The effects of geologic changes on biotic distributions
The theory of plate tectonics, formulated in the 1960s, is now firmly established. Its explanation of the dynamic nature of continental landmasses has been important not only within the field of geology but also within the field of biogeography; it has entirely revolutionized the interpretion of the dispersal of flora and fauna (see also plate tectonics: Plate tectonics as an explanation for Earth processes). The slow movement of continents has been used to explain both the isolation and intermingling of populations. Prior to the acceptance of this idea, land bridges and sunken continents were invoked as the means by which continents were linked in the geologic past. While land bridges, such as the Bering Strait land bridge that connected western North America to Asia, have existed and contributed to the dispersal of organisms, they no longer are believed to have been as ubiquitous and instrumental in this process as once was thought. Such hypothetical land bridges as Archhelenis, which purportedly connected South America and southwestern Africa, are now regarded by most experts as relics of the fertile imaginations of early biogeographers.
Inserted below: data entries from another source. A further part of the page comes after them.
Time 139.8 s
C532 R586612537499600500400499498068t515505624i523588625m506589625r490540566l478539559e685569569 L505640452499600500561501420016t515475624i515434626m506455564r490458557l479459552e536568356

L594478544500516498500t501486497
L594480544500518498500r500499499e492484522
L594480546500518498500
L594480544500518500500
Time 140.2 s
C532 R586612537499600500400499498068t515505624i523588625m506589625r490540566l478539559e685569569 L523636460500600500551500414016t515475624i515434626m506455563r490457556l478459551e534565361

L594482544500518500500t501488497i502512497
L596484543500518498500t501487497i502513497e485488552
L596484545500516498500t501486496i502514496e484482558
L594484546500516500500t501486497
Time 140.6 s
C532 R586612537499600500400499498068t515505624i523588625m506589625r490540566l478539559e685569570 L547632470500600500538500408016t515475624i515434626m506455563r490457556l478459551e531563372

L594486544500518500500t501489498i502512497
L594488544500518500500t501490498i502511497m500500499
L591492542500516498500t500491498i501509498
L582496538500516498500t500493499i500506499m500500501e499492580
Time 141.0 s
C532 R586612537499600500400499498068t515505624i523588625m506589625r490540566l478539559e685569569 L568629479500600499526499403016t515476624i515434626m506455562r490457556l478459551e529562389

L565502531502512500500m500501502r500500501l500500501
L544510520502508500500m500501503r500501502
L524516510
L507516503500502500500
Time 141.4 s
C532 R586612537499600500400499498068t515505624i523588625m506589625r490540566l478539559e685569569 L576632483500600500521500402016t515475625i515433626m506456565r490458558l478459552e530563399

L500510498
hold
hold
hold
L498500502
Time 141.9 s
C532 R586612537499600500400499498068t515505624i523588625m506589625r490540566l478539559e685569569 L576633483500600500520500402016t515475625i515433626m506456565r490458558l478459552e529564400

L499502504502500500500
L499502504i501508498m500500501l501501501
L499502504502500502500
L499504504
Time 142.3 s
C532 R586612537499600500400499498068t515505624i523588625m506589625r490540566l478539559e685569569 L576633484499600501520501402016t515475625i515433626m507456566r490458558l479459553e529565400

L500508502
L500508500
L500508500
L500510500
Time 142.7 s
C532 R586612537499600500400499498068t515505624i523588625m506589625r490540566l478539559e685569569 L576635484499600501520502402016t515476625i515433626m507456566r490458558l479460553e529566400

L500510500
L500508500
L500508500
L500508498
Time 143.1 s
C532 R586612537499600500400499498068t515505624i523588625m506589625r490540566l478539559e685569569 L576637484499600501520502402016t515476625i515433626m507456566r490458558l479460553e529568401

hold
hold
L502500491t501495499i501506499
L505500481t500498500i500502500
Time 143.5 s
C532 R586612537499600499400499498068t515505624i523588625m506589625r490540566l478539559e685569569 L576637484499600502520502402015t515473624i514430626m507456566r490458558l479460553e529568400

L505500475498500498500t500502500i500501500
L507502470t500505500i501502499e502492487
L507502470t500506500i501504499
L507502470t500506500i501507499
During much of the Mesozoic Era (251 million to 65.5 million years ago), the continents formed a single mass that has been named Pangaea. In the Early Cretaceous Epoch (145.5 million to 99.6 million years ago), the Tethys seaway formed and split Pangaea into a northern continent, Laurasia (encompassing Eurasia and North America), and a southern continent, Gondwanaland (including South America, Antarctica, Africa, India, and Australia). Notwithstanding transient and shifting epicontinental seaways, flora and fauna essentially were able to move freely within the Northern and Southern hemispheres but not between them. During the Late Cretaceous and throughout much of the Cenozoic, Gondwanaland split up and its component parts drifted apart, some of them forming connections with Laurasia, which remained more or less a continuous landmass. According to this model, Australia has remained separate from other continents since the Eocene Epoch (55.8 million to 33.9 million years ago) and had been in contact only with an already polar Antarctica from the Late Cretaceous onward, which helps to explain its remarkably distinct flora and fauna. The life-forms of South America are only less distinctive than those of Australia. Separated from other continents since the Eocene, South America did not have a permanently established connection with North America until the Pliocene (5.3 million to 2.6 million years ago). Only then was some interchange, especially of faunas, permitted. Africa had achieved proximity to Laurasia by the Paleocene Epoch (65.5 million to 55.8 million years ago) and has remained in tenuous connection to Eurasia ever since, so that its present flora and fauna are much more similar to the rest of the Old World tropics. India had formed a broad connection with Laurasia in the Paleogene Period and so has no strongly distinctive (paleoendemic) organisms.